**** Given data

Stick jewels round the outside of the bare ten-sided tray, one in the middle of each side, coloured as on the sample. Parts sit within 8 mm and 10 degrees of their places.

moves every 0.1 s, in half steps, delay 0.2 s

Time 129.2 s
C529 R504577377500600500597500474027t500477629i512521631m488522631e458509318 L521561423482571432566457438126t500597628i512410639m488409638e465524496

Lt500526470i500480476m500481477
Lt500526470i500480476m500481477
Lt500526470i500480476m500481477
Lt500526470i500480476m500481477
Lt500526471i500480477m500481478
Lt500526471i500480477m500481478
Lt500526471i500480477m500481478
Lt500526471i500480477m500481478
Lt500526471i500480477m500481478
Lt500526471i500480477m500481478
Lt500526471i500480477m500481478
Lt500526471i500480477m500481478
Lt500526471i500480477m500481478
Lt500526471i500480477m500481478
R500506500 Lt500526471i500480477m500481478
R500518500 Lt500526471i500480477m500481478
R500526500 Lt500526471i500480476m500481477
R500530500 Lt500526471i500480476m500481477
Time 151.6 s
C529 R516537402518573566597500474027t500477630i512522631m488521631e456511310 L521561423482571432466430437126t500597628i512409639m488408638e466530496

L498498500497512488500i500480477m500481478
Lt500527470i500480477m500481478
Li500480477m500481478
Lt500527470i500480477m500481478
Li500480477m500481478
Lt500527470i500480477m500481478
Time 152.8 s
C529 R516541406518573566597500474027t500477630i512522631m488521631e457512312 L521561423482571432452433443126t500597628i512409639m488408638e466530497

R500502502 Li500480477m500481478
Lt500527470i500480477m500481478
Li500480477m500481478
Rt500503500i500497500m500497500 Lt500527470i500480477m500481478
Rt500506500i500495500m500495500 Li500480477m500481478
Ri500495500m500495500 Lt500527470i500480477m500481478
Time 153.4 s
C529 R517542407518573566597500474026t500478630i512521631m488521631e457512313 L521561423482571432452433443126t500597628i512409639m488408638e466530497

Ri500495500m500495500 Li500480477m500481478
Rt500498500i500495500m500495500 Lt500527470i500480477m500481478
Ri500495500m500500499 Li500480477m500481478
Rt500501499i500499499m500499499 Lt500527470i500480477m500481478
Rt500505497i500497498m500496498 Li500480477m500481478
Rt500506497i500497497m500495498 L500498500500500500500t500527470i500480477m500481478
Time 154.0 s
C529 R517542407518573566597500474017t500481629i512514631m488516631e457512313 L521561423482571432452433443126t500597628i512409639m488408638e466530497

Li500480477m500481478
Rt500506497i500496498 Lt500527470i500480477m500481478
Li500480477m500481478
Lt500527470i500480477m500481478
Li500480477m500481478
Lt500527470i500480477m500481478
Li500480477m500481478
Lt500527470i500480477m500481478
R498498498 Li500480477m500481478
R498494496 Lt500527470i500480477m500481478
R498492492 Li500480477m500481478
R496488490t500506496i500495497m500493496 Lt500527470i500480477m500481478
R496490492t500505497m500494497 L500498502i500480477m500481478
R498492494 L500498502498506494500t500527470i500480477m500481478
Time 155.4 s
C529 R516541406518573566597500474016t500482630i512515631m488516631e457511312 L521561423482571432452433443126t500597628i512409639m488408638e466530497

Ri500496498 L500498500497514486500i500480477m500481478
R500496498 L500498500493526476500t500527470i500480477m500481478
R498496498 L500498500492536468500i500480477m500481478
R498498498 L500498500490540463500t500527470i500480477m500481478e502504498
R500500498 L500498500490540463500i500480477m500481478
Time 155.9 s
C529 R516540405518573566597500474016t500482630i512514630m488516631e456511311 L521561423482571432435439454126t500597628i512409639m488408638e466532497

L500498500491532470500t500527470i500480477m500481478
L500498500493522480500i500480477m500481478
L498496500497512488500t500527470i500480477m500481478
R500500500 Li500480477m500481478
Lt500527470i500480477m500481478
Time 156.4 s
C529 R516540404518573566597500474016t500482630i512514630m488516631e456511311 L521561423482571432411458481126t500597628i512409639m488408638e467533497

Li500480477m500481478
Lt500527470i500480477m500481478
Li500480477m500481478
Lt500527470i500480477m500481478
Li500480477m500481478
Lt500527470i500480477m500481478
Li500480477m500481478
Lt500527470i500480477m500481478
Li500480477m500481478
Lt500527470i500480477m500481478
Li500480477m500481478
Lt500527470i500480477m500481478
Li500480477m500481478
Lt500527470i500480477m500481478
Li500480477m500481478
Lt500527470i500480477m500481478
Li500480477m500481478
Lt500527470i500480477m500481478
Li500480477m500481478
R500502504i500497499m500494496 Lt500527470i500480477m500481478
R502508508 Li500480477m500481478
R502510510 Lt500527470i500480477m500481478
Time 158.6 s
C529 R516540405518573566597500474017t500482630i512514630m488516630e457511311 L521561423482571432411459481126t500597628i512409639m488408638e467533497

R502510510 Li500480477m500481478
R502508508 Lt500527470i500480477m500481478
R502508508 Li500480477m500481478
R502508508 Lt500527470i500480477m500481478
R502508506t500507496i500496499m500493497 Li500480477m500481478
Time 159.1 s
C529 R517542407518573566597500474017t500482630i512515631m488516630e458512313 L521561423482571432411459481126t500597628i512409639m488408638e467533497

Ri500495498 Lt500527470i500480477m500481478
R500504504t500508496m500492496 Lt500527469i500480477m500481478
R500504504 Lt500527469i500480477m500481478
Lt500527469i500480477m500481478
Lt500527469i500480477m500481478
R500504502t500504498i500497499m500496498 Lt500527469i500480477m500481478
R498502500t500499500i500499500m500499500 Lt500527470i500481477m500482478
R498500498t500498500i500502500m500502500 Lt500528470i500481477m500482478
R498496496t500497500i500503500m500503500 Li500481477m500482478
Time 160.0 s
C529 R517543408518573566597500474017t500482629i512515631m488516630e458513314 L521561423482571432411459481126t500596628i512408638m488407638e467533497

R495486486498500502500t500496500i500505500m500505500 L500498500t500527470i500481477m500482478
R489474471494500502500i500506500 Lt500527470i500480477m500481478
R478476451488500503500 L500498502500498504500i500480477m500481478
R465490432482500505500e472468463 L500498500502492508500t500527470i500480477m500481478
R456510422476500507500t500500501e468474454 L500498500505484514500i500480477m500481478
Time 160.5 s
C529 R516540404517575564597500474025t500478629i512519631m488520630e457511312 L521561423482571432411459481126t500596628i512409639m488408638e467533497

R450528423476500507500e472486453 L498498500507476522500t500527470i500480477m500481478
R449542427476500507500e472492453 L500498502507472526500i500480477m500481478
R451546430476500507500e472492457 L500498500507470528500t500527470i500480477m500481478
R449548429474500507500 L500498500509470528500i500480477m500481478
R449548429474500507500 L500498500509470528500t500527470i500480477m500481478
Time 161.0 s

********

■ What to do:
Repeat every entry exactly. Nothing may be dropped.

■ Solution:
Stick jewels round the outside of the bare ten-sided tray, one in the middle of each side, coloured as on the sample. Parts sit within 8 mm and 10 degrees of their places.

moves every 0.1 s, in half steps, delay 0.2 s

Time 129.2 s
C529 R504577377500600500597500474027t500477629i512521631m488522631e458509318 L521561423482571432566457438126t500597628i512410639m488409638e465524496

Lt500526470i500480476m500481477
Lt500526470i500480476m500481477
Lt500526470i500480476m500481477
Lt500526470i500480476m500481477
Lt500526471i500480477m500481478
Lt500526471i500480477m500481478
Lt500526471i500480477m500481478
Lt500526471i500480477m500481478
Lt500526471i500480477m500481478
Lt500526471i500480477m500481478
Lt500526471i500480477m500481478
Lt500526471i500480477m500481478
Lt500526471i500480477m500481478
Lt500526471i500480477m500481478
R500506500 Lt500526471i500480477m500481478
R500518500 Lt500526471i500480477m500481478
R500526500 Lt500526471i500480476m500481477
R500530500 Lt500526471i500480476m500481477
Time 151.6 s
C529 R516537402518573566597500474027t500477630i512522631m488521631e456511310 L521561423482571432466430437126t500597628i512409639m488408638e466530496

L498498500497512488500i500480477m500481478
Lt500527470i500480477m500481478
Li500480477m500481478
Lt500527470i500480477m500481478
Li500480477m500481478
Lt500527470i500480477m500481478
Time 152.8 s
C529 R516541406518573566597500474027t500477630i512522631m488521631e457512312 L521561423482571432452433443126t500597628i512409639m488408638e466530497

R500502502 Li500480477m500481478
Lt500527470i500480477m500481478
Li500480477m500481478
Rt500503500i500497500m500497500 Lt500527470i500480477m500481478
Rt500506500i500495500m500495500 Li500480477m500481478
Ri500495500m500495500 Lt500527470i500480477m500481478
Time 153.4 s
C529 R517542407518573566597500474026t500478630i512521631m488521631e457512313 L521561423482571432452433443126t500597628i512409639m488408638e466530497

Ri500495500m500495500 Li500480477m500481478
Rt500498500i500495500m500495500 Lt500527470i500480477m500481478
Ri500495500m500500499 Li500480477m500481478
Rt500501499i500499499m500499499 Lt500527470i500480477m500481478
Rt500505497i500497498m500496498 Li500480477m500481478
Rt500506497i500497497m500495498 L500498500500500500500t500527470i500480477m500481478
Time 154.0 s
C529 R517542407518573566597500474017t500481629i512514631m488516631e457512313 L521561423482571432452433443126t500597628i512409639m488408638e466530497

Li500480477m500481478
Rt500506497i500496498 Lt500527470i500480477m500481478
Li500480477m500481478
Lt500527470i500480477m500481478
Li500480477m500481478
Lt500527470i500480477m500481478
Li500480477m500481478
Lt500527470i500480477m500481478
R498498498 Li500480477m500481478
R498494496 Lt500527470i500480477m500481478
R498492492 Li500480477m500481478
R496488490t500506496i500495497m500493496 Lt500527470i500480477m500481478
R496490492t500505497m500494497 L500498502i500480477m500481478
R498492494 L500498502498506494500t500527470i500480477m500481478
Time 155.4 s
C529 R516541406518573566597500474016t500482630i512515631m488516631e457511312 L521561423482571432452433443126t500597628i512409639m488408638e466530497

Ri500496498 L500498500497514486500i500480477m500481478
R500496498 L500498500493526476500t500527470i500480477m500481478
R498496498 L500498500492536468500i500480477m500481478
R498498498 L500498500490540463500t500527470i500480477m500481478e502504498
R500500498 L500498500490540463500i500480477m500481478
Time 155.9 s
C529 R516540405518573566597500474016t500482630i512514630m488516631e456511311 L521561423482571432435439454126t500597628i512409639m488408638e466532497

L500498500491532470500t500527470i500480477m500481478
L500498500493522480500i500480477m500481478
L498496500497512488500t500527470i500480477m500481478
R500500500 Li500480477m500481478
Lt500527470i500480477m500481478
Time 156.4 s
C529 R516540404518573566597500474016t500482630i512514630m488516631e456511311 L521561423482571432411458481126t500597628i512409639m488408638e467533497

Li500480477m500481478
Lt500527470i500480477m500481478
Li500480477m500481478
Lt500527470i500480477m500481478
Li500480477m500481478
Lt500527470i500480477m500481478
Li500480477m500481478
Lt500527470i500480477m500481478
Li500480477m500481478
Lt500527470i500480477m500481478
Li500480477m500481478
Lt500527470i500480477m500481478
Li500480477m500481478
Lt500527470i500480477m500481478
Li500480477m500481478
Lt500527470i500480477m500481478
Li500480477m500481478
Lt500527470i500480477m500481478
Li500480477m500481478
R500502504i500497499m500494496 Lt500527470i500480477m500481478
R502508508 Li500480477m500481478
R502510510 Lt500527470i500480477m500481478
Time 158.6 s
C529 R516540405518573566597500474017t500482630i512514630m488516630e457511311 L521561423482571432411459481126t500597628i512409639m488408638e467533497

R502510510 Li500480477m500481478
R502508508 Lt500527470i500480477m500481478
R502508508 Li500480477m500481478
R502508508 Lt500527470i500480477m500481478
R502508506t500507496i500496499m500493497 Li500480477m500481478
Time 159.1 s
C529 R517542407518573566597500474017t500482630i512515631m488516630e458512313 L521561423482571432411459481126t500597628i512409639m488408638e467533497

Ri500495498 Lt500527470i500480477m500481478
R500504504t500508496m500492496 Lt500527469i500480477m500481478
R500504504 Lt500527469i500480477m500481478
Lt500527469i500480477m500481478
Lt500527469i500480477m500481478
R500504502t500504498i500497499m500496498 Lt500527469i500480477m500481478
R498502500t500499500i500499500m500499500 Lt500527470i500481477m500482478
R498500498t500498500i500502500m500502500 Lt500528470i500481477m500482478
R498496496t500497500i500503500m500503500 Li500481477m500482478
Time 160.0 s
C529 R517543408518573566597500474017t500482629i512515631m488516630e458513314 L521561423482571432411459481126t500596628i512408638m488407638e467533497

R495486486498500502500t500496500i500505500m500505500 L500498500t500527470i500481477m500482478
R489474471494500502500i500506500 Lt500527470i500480477m500481478
R478476451488500503500 L500498502500498504500i500480477m500481478
R465490432482500505500e472468463 L500498500502492508500t500527470i500480477m500481478
R456510422476500507500t500500501e468474454 L500498500505484514500i500480477m500481478
Time 160.5 s
C529 R516540404517575564597500474025t500478629i512519631m488520630e457511312 L521561423482571432411459481126t500596628i512409639m488408638e467533497

R450528423476500507500e472486453 L498498500507476522500t500527470i500480477m500481478
R449542427476500507500e472492453 L500498502507472526500i500480477m500481478
R451546430476500507500e472492457 L500498500507470528500t500527470i500480477m500481478
R449548429474500507500 L500498500509470528500i500480477m500481478
R449548429474500507500 L500498500509470528500t500527470i500480477m500481478
Time 161.0 s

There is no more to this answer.